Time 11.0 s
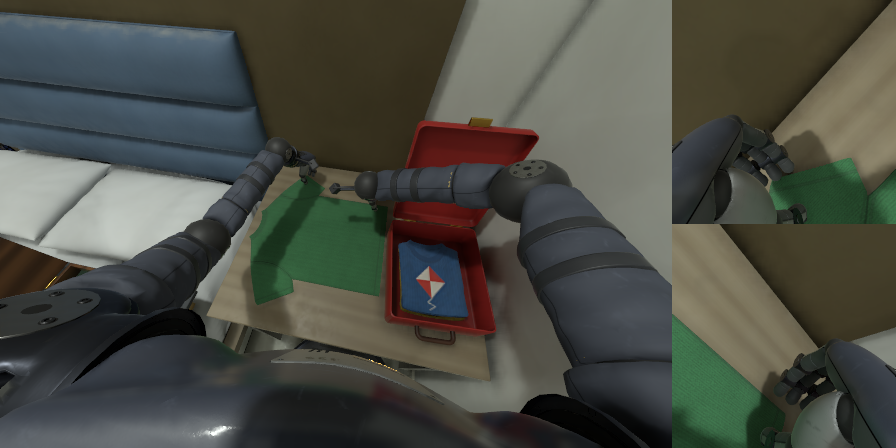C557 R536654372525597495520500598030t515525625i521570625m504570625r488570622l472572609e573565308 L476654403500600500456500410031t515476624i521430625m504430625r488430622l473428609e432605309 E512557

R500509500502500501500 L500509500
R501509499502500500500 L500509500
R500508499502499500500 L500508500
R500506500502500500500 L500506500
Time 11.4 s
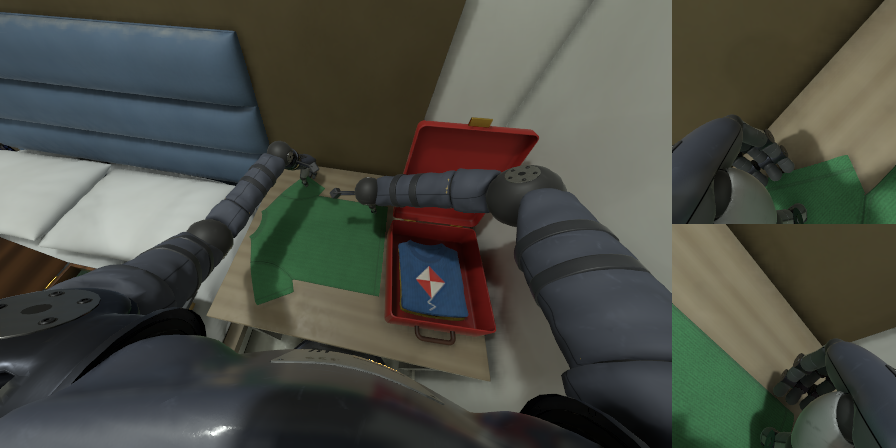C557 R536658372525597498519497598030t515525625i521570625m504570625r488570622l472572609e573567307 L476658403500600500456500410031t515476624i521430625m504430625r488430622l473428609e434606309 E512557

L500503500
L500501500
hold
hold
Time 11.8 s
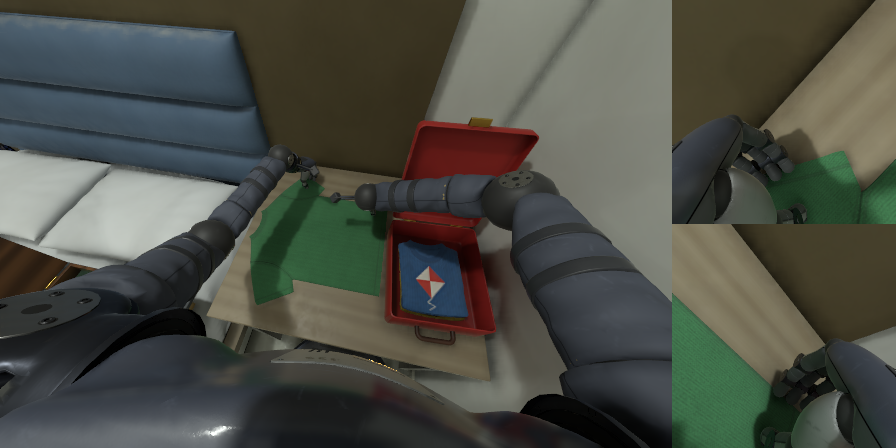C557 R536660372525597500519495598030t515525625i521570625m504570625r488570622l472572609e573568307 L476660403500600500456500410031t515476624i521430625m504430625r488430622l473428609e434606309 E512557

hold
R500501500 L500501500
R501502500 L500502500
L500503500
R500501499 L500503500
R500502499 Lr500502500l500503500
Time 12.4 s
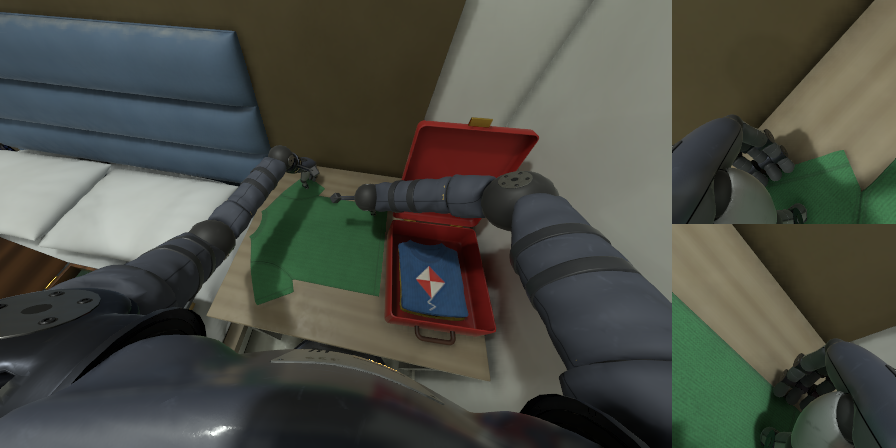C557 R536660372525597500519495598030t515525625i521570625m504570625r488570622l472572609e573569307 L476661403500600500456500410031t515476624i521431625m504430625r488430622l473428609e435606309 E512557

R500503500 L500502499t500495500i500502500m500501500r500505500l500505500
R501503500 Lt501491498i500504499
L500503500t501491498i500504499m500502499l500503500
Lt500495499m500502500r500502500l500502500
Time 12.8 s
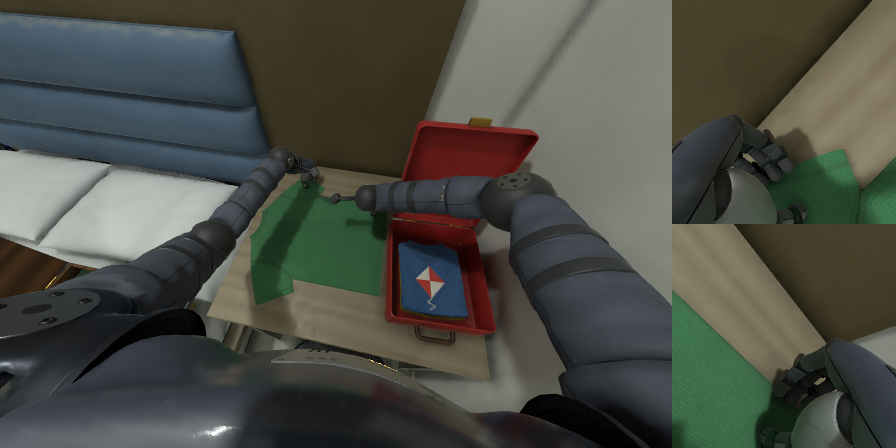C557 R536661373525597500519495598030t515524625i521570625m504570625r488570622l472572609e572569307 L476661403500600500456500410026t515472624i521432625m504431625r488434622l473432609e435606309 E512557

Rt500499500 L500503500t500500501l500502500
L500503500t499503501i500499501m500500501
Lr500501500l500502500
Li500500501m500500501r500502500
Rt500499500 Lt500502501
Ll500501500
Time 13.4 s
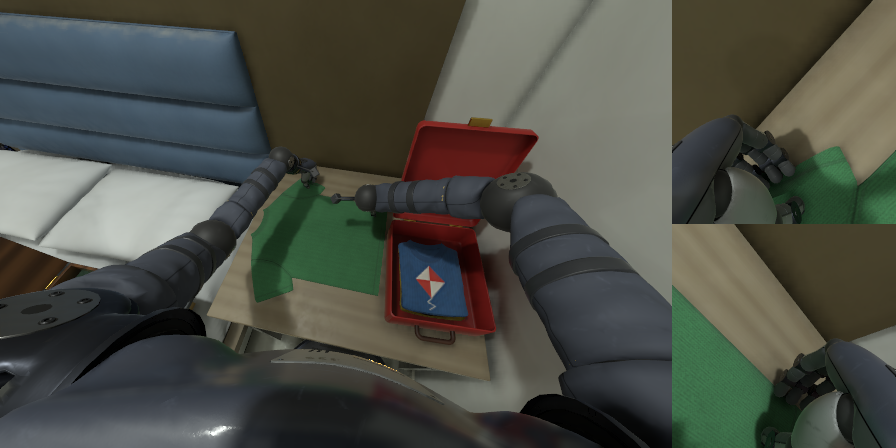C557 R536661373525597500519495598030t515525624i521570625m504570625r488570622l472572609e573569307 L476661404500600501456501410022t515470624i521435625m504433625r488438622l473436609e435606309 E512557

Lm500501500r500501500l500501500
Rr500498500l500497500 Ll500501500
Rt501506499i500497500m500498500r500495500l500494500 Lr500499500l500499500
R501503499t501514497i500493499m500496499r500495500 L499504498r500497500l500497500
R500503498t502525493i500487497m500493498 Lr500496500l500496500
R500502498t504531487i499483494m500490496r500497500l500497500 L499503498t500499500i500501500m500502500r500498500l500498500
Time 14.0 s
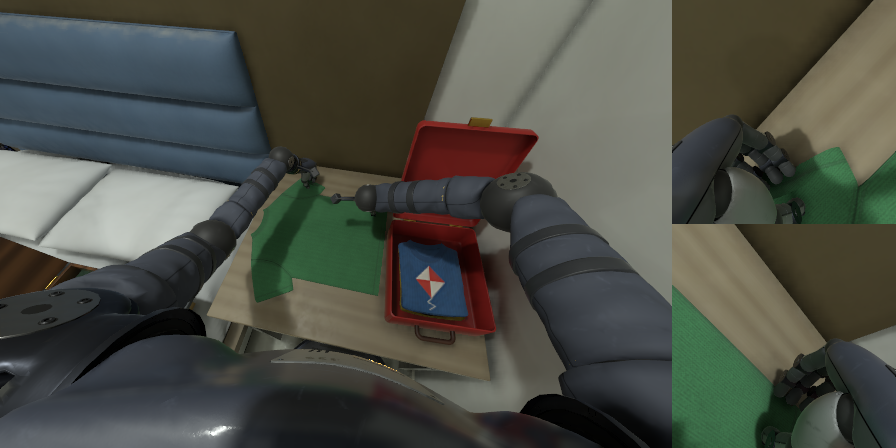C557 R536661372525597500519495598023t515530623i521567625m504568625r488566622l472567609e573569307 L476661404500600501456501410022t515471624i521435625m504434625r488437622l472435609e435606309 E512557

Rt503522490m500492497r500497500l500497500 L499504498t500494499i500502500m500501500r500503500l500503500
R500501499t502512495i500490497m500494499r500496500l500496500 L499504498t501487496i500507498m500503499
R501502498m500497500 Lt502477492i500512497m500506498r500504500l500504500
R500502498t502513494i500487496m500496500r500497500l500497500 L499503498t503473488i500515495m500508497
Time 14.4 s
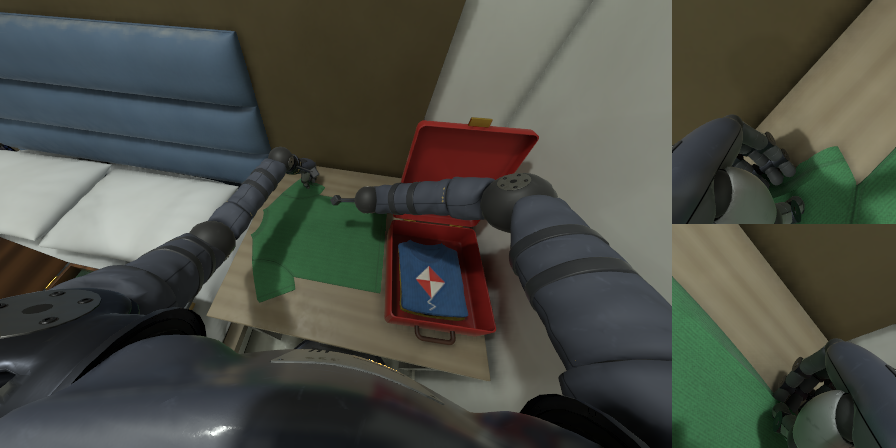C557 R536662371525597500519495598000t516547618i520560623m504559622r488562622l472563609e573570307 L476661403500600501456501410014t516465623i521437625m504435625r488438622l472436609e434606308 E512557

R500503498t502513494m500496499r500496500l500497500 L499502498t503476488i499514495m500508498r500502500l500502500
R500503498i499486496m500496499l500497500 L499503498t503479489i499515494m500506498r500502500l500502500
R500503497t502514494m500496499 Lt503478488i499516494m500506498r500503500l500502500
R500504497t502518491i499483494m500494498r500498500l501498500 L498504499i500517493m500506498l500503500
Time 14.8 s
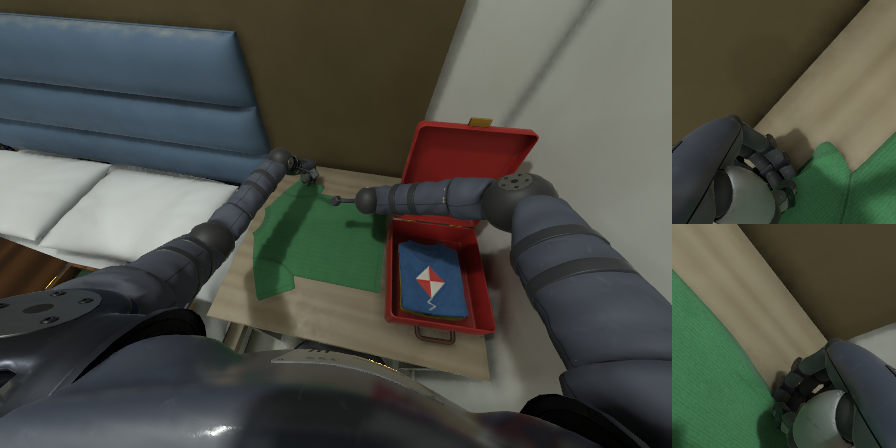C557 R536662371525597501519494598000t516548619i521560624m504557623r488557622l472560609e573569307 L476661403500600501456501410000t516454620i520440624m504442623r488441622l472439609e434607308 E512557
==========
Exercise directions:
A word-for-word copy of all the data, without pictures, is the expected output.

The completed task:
Time 11.0 s
C557 R536654372525597495520500598030t515525625i521570625m504570625r488570622l472572609e573565308 L476654403500600500456500410031t515476624i521430625m504430625r488430622l473428609e432605309 E512557

R500509500502500501500 L500509500
R501509499502500500500 L500509500
R500508499502499500500 L500508500
R500506500502500500500 L500506500
Time 11.4 s
C557 R536658372525597498519497598030t515525625i521570625m504570625r488570622l472572609e573567307 L476658403500600500456500410031t515476624i521430625m504430625r488430622l473428609e434606309 E512557

L500503500
L500501500
hold
hold
Time 11.8 s
C557 R536660372525597500519495598030t515525625i521570625m504570625r488570622l472572609e573568307 L476660403500600500456500410031t515476624i521430625m504430625r488430622l473428609e434606309 E512557

hold
R500501500 L500501500
R501502500 L500502500
L500503500
R500501499 L500503500
R500502499 Lr500502500l500503500
Time 12.4 s
C557 R536660372525597500519495598030t515525625i521570625m504570625r488570622l472572609e573569307 L476661403500600500456500410031t515476624i521431625m504430625r488430622l473428609e435606309 E512557

R500503500 L500502499t500495500i500502500m500501500r500505500l500505500
R501503500 Lt501491498i500504499
L500503500t501491498i500504499m500502499l500503500
Lt500495499m500502500r500502500l500502500
Time 12.8 s
C557 R536661373525597500519495598030t515524625i521570625m504570625r488570622l472572609e572569307 L476661403500600500456500410026t515472624i521432625m504431625r488434622l473432609e435606309 E512557

Rt500499500 L500503500t500500501l500502500
L500503500t499503501i500499501m500500501
Lr500501500l500502500
Li500500501m500500501r500502500
Rt500499500 Lt500502501
Ll500501500
Time 13.4 s
C557 R536661373525597500519495598030t515525624i521570625m504570625r488570622l472572609e573569307 L476661404500600501456501410022t515470624i521435625m504433625r488438622l473436609e435606309 E512557

Lm500501500r500501500l500501500
Rr500498500l500497500 Ll500501500
Rt501506499i500497500m500498500r500495500l500494500 Lr500499500l500499500
R501503499t501514497i500493499m500496499r500495500 L499504498r500497500l500497500
R500503498t502525493i500487497m500493498 Lr500496500l500496500
R500502498t504531487i499483494m500490496r500497500l500497500 L499503498t500499500i500501500m500502500r500498500l500498500
Time 14.0 s
C557 R536661372525597500519495598023t515530623i521567625m504568625r488566622l472567609e573569307 L476661404500600501456501410022t515471624i521435625m504434625r488437622l472435609e435606309 E512557

Rt503522490m500492497r500497500l500497500 L499504498t500494499i500502500m500501500r500503500l500503500
R500501499t502512495i500490497m500494499r500496500l500496500 L499504498t501487496i500507498m500503499
R501502498m500497500 Lt502477492i500512497m500506498r500504500l500504500
R500502498t502513494i500487496m500496500r500497500l500497500 L499503498t503473488i500515495m500508497
Time 14.4 s
C557 R536662371525597500519495598000t516547618i520560623m504559622r488562622l472563609e573570307 L476661403500600501456501410014t516465623i521437625m504435625r488438622l472436609e434606308 E512557

R500503498t502513494m500496499r500496500l500497500 L499502498t503476488i499514495m500508498r500502500l500502500
R500503498i499486496m500496499l500497500 L499503498t503479489i499515494m500506498r500502500l500502500
R500503497t502514494m500496499 Lt503478488i499516494m500506498r500503500l500502500
R500504497t502518491i499483494m500494498r500498500l501498500 L498504499i500517493m500506498l500503500
Time 14.8 s
C557 R536662371525597501519494598000t516548619i521560624m504557623r488557622l472560609e573569307 L476661403500600501456501410000t516454620i520440624m504442623r488441622l472439609e434607308 E512557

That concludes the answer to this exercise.